National Chocolate Day at DŌ
National Chocolate Day is coming up on October 28 and naturally, we can't wait! Chocolate plays a huge role on our menu at the shop. I mean, what would chocolate chip cookie dough be without it??
This year, we're celebrating National Chocolate Day with free chocolate toppings on any scoop of dough or ice cream at our flagship shop. Oreos, chocolate chips, Hershey's Bars, dark chocolate chips, it's all game on Sunday, October 28. We hope to see you here!
Anyone who has ever taken a baking class at DŌ knows that I spend my baking money on two things: quality chocolate and quality vanilla.

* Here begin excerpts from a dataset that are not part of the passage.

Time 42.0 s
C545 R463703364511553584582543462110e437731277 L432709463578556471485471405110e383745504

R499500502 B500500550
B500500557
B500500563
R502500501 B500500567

But what actually makes chocolate high quality?!
The quality of chocolate comes down to one major thing: the proportion of cocoa solids and cocoa butter to other ingredients. "Cocoa solids" sounds like a fancy confectioner's term, but really, it just means cocoa powder. Cocoa powder consists of almost 100 percent cocoa solids, which is why just a few tablespoons can give a whole batch of cookies chocolate flavor. The more cocoa powder in solid chocolate, the more complex and noticeable the flavor.
In lower quality chocolates, cocoa butter may be substituted for vegetable oil or another neutral-flavored oil. This means the depth and "chocolate-ness" of cocoa butter is totally lost in these lower quality bars. Therefore, the flavor can be overpowered by sugar and other ingredients in the cookie. No good for chocolate lovers!
So, before you bake a batch of my go-to chocolate chip cookies hunt down some quality semi-sweet chocolate chips, it will make all the difference!